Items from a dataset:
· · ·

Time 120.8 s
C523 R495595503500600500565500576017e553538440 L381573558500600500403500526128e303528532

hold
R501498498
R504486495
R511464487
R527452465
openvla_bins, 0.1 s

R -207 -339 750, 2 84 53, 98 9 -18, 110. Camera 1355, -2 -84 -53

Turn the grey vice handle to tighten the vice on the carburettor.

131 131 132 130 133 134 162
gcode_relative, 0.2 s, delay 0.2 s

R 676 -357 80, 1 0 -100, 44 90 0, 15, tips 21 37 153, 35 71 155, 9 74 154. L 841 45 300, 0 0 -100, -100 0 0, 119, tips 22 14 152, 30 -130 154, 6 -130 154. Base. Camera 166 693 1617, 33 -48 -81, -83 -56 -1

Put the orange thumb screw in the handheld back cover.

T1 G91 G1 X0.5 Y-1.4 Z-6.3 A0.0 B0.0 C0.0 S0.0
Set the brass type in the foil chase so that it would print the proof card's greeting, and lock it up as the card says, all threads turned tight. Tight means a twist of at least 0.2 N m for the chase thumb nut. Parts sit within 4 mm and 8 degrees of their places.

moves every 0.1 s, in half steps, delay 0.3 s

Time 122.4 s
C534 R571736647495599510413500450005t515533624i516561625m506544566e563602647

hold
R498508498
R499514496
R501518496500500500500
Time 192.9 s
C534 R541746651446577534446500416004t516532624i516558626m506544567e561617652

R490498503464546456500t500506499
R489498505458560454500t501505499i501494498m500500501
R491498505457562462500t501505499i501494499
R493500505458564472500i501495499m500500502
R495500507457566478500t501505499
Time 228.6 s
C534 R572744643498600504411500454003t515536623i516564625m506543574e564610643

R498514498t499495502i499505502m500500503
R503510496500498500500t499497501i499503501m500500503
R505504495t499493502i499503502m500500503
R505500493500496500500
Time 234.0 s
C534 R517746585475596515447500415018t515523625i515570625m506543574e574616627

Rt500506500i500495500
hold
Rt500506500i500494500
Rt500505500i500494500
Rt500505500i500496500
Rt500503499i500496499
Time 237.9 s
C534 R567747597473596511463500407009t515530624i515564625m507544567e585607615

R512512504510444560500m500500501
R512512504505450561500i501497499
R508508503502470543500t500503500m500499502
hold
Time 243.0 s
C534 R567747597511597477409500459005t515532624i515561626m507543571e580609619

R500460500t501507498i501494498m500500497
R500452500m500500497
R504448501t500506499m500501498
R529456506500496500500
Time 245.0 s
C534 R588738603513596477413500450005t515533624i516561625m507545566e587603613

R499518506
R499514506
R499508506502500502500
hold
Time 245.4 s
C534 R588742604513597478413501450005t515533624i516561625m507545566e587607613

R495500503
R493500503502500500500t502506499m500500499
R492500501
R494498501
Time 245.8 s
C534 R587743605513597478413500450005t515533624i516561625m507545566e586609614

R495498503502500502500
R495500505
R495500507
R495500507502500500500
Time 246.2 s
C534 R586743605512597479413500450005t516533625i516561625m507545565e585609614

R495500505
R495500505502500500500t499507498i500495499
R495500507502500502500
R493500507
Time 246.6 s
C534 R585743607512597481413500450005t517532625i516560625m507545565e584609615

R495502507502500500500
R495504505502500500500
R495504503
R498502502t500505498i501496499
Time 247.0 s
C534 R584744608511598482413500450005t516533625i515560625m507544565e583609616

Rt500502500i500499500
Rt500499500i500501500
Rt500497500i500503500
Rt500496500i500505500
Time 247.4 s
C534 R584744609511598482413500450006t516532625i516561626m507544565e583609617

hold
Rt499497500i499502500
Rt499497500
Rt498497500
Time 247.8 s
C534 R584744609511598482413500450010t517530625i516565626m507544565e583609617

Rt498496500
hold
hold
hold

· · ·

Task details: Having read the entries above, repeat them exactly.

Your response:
Time 120.8 s
C523 R495595503500600500565500576017e553538440 L381573558500600500403500526128e303528532

hold
R501498498
R504486495
R511464487
R527452465
openvla_bins, 0.1 s

R -207 -339 750, 2 84 53, 98 9 -18, 110. Camera 1355, -2 -84 -53

Turn the grey vice handle to tighten the vice on the carburettor.

131 131 132 130 133 134 162
gcode_relative, 0.2 s, delay 0.2 s

R 676 -357 80, 1 0 -100, 44 90 0, 15, tips 21 37 153, 35 71 155, 9 74 154. L 841 45 300, 0 0 -100, -100 0 0, 119, tips 22 14 152, 30 -130 154, 6 -130 154. Base. Camera 166 693 1617, 33 -48 -81, -83 -56 -1

Put the orange thumb screw in the handheld back cover.

T1 G91 G1 X0.5 Y-1.4 Z-6.3 A0.0 B0.0 C0.0 S0.0
Set the brass type in the foil chase so that it would print the proof card's greeting, and lock it up as the card says, all threads turned tight. Tight means a twist of at least 0.2 N m for the chase thumb nut. Parts sit within 4 mm and 8 degrees of their places.

moves every 0.1 s, in half steps, delay 0.3 s

Time 122.4 s
C534 R571736647495599510413500450005t515533624i516561625m506544566e563602647

hold
R498508498
R499514496
R501518496500500500500
Time 192.9 s
C534 R541746651446577534446500416004t516532624i516558626m506544567e561617652

R490498503464546456500t500506499
R489498505458560454500t501505499i501494498m500500501
R491498505457562462500t501505499i501494499
R493500505458564472500i501495499m500500502
R495500507457566478500t501505499
Time 228.6 s
C534 R572744643498600504411500454003t515536623i516564625m506543574e564610643

R498514498t499495502i499505502m500500503
R503510496500498500500t499497501i499503501m500500503
R505504495t499493502i499503502m500500503
R505500493500496500500
Time 234.0 s
C534 R517746585475596515447500415018t515523625i515570625m506543574e574616627

Rt500506500i500495500
hold
Rt500506500i500494500
Rt500505500i500494500
Rt500505500i500496500
Rt500503499i500496499
Time 237.9 s
C534 R567747597473596511463500407009t515530624i515564625m507544567e585607615

R512512504510444560500m500500501
R512512504505450561500i501497499
R508508503502470543500t500503500m500499502
hold
Time 243.0 s
C534 R567747597511597477409500459005t515532624i515561626m507543571e580609619

R500460500t501507498i501494498m500500497
R500452500m500500497
R504448501t500506499m500501498
R529456506500496500500
Time 245.0 s
C534 R588738603513596477413500450005t515533624i516561625m507545566e587603613

R499518506
R499514506
R499508506502500502500
hold
Time 245.4 s
C534 R588742604513597478413501450005t515533624i516561625m507545566e587607613

R495500503
R493500503502500500500t502506499m500500499
R492500501
R494498501
Time 245.8 s
C534 R587743605513597478413500450005t515533624i516561625m507545566e586609614

R495498503502500502500
R495500505
R495500507
R495500507502500500500
Time 246.2 s
C534 R586743605512597479413500450005t516533625i516561625m507545565e585609614

R495500505
R495500505502500500500t499507498i500495499
R495500507502500502500
R493500507
Time 246.6 s
C534 R585743607512597481413500450005t517532625i516560625m507545565e584609615

R495502507502500500500
R495504505502500500500
R495504503
R498502502t500505498i501496499
Time 247.0 s
C534 R584744608511598482413500450005t516533625i515560625m507544565e583609616

Rt500502500i500499500
Rt500499500i500501500
Rt500497500i500503500
Rt500496500i500505500
Time 247.4 s
C534 R584744609511598482413500450006t516532625i516561626m507544565e583609617

hold
Rt499497500i499502500
Rt499497500
Rt498497500
Time 247.8 s
C534 R584744609511598482413500450010t517530625i516565626m507544565e583609617

Rt498496500
hold
hold
hold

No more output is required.